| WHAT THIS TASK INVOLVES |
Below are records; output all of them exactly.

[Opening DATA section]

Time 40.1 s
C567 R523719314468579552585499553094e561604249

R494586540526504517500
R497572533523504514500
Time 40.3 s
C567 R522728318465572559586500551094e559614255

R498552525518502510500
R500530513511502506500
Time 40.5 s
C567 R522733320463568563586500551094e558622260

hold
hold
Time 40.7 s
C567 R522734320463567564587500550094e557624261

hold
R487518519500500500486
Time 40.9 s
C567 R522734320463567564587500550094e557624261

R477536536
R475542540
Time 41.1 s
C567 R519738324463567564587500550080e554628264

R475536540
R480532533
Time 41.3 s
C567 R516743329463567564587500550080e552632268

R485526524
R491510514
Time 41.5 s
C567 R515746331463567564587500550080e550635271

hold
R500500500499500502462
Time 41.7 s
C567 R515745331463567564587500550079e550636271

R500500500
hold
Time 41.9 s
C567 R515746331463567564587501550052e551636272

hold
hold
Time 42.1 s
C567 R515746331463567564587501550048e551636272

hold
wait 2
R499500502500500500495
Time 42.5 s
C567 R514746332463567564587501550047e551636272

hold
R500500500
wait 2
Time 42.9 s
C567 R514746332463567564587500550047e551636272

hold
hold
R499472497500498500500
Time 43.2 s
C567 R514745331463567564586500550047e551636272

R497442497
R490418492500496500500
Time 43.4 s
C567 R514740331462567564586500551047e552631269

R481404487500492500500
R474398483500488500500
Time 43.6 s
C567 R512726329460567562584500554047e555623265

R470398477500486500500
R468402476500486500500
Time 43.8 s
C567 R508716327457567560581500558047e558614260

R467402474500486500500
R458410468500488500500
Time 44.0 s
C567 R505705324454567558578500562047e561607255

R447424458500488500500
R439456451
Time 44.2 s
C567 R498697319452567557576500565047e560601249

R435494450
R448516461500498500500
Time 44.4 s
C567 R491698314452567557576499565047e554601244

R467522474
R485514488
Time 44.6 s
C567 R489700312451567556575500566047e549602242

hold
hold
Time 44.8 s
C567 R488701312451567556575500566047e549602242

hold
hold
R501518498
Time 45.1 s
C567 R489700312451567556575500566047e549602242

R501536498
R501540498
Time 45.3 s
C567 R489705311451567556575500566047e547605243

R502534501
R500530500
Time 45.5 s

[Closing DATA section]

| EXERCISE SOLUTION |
Time 40.1 s
C567 R523719314468579552585499553094e561604249

R494586540526504517500
R497572533523504514500
Time 40.3 s
C567 R522728318465572559586500551094e559614255

R498552525518502510500
R500530513511502506500
Time 40.5 s
C567 R522733320463568563586500551094e558622260

hold
hold
Time 40.7 s
C567 R522734320463567564587500550094e557624261

hold
R487518519500500500486
Time 40.9 s
C567 R522734320463567564587500550094e557624261

R477536536
R475542540
Time 41.1 s
C567 R519738324463567564587500550080e554628264

R475536540
R480532533
Time 41.3 s
C567 R516743329463567564587500550080e552632268

R485526524
R491510514
Time 41.5 s
C567 R515746331463567564587500550080e550635271

hold
R500500500499500502462
Time 41.7 s
C567 R515745331463567564587500550079e550636271

R500500500
hold
Time 41.9 s
C567 R515746331463567564587501550052e551636272

hold
hold
Time 42.1 s
C567 R515746331463567564587501550048e551636272

hold
wait 2
R499500502500500500495
Time 42.5 s
C567 R514746332463567564587501550047e551636272

hold
R500500500
wait 2
Time 42.9 s
C567 R514746332463567564587500550047e551636272

hold
hold
R499472497500498500500
Time 43.2 s
C567 R514745331463567564586500550047e551636272

R497442497
R490418492500496500500
Time 43.4 s
C567 R514740331462567564586500551047e552631269

R481404487500492500500
R474398483500488500500
Time 43.6 s
C567 R512726329460567562584500554047e555623265

R470398477500486500500
R468402476500486500500
Time 43.8 s
C567 R508716327457567560581500558047e558614260

R467402474500486500500
R458410468500488500500
Time 44.0 s
C567 R505705324454567558578500562047e561607255

R447424458500488500500
R439456451
Time 44.2 s
C567 R498697319452567557576500565047e560601249

R435494450
R448516461500498500500
Time 44.4 s
C567 R491698314452567557576499565047e554601244

R467522474
R485514488
Time 44.6 s
C567 R489700312451567556575500566047e549602242

hold
hold
Time 44.8 s
C567 R488701312451567556575500566047e549602242

hold
hold
R501518498
Time 45.1 s
C567 R489700312451567556575500566047e549602242

R501536498
R501540498
Time 45.3 s
C567 R489705311451567556575500566047e547605243

R502534501
R500530500
Time 45.5 s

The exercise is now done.